@Ice^^Heat said:
Lately, I have been throwing Singletons around like there is no tomorrow (hey why use all that memory?? Just make a singleton!). But I've come to see the downside of it. 2 Users could be using the same object. For some situations thats OK, but most of the times it is not.
When you store data in a static variable, the data is available to all users on the entire AppDomain. If you need a single instance of some object per user, put it in the Session instead.
If you like the convenience of using a singleton without actually making a piece of data globally accessible to all users, you can write something like this:
public class MyClass
{
private MyClass() { }
public MyClass Instance
{
get
{
string name = "MyClassInstance";
if (HttpContext.Current.Session[name] == null)
HttpContext.Current.Session[name] = new MyClass();
return (MyClass)HttpContext.Current.Session[name];
}
}
}
MyClass.Instance reads from the session now, so won't be forced to share the same class instance across the entire application context.
Now, I've had the idea of building a little chatroom app, just for fun, nothing serious. I was thinking of a singleton that could hold all the Chatroom objects in a Hashtable or something. Users can then select a chatroom, and get the object reference of the chatroom from the singleton. If 2 users join the same room, they would get the same chatroom reference, thus they would share the data of the chatroom (e.g Messages).It would mean that the IIS application pool has to be configured so that it would not recycle.

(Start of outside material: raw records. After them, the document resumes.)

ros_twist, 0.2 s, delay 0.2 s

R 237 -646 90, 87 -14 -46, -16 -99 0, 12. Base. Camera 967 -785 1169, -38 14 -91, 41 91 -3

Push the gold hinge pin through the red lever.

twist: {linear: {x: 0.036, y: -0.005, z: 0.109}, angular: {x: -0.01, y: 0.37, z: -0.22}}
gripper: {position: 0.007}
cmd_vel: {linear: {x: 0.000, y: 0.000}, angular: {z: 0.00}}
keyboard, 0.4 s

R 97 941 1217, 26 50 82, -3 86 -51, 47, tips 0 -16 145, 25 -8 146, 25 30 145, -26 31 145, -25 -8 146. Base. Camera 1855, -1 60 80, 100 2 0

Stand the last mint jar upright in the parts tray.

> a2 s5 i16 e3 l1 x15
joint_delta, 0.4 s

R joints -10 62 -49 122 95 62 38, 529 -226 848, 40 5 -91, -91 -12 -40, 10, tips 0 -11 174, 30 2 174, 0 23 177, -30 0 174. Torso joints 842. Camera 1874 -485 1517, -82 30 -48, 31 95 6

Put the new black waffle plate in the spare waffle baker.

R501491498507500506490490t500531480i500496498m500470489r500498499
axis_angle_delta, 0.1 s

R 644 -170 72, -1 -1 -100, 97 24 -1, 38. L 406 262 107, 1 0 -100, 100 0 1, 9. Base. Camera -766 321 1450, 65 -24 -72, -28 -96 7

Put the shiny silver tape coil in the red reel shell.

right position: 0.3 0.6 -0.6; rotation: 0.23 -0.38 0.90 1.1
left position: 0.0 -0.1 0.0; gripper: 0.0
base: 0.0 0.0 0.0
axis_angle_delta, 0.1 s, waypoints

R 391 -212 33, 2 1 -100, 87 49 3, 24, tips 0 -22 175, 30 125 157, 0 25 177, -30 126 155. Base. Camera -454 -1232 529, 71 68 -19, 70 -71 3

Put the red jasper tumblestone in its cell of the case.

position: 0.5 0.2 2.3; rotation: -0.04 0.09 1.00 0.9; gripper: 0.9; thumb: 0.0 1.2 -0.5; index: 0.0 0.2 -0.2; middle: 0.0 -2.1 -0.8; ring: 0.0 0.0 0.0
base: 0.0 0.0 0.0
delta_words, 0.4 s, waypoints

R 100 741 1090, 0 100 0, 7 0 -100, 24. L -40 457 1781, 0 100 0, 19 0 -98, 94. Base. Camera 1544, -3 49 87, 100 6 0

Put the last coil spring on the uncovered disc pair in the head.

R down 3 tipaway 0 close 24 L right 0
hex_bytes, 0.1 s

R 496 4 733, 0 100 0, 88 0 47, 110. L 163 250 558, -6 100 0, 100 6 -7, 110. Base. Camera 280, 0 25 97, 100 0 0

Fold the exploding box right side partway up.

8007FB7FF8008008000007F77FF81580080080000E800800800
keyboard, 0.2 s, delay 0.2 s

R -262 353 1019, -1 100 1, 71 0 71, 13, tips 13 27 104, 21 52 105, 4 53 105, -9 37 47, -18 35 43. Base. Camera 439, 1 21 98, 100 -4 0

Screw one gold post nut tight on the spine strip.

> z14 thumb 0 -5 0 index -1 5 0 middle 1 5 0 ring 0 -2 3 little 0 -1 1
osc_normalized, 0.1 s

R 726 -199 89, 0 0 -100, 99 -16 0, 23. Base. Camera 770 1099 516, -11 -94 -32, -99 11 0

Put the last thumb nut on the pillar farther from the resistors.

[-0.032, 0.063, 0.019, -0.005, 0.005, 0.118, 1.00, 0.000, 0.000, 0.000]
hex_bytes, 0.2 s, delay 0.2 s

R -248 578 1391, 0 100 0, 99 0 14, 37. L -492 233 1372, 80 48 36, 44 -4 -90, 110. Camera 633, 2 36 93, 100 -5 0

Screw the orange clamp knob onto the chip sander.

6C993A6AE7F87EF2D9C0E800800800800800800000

In a real situation ofcourse, checks have to be builtin so that the memory won't get out of proportion.
Plz, WTF-rate my idea. How would YOU do it?
Realistically, you should probably not try to reinvent the wheel.
But since its just for fun, your suggestion isn't too terrible, although keeping your implementation thread-safe and low-memory can be a challenge. If you can keep your object model coherent, I'd say go ahead and try to write a little chat system like this.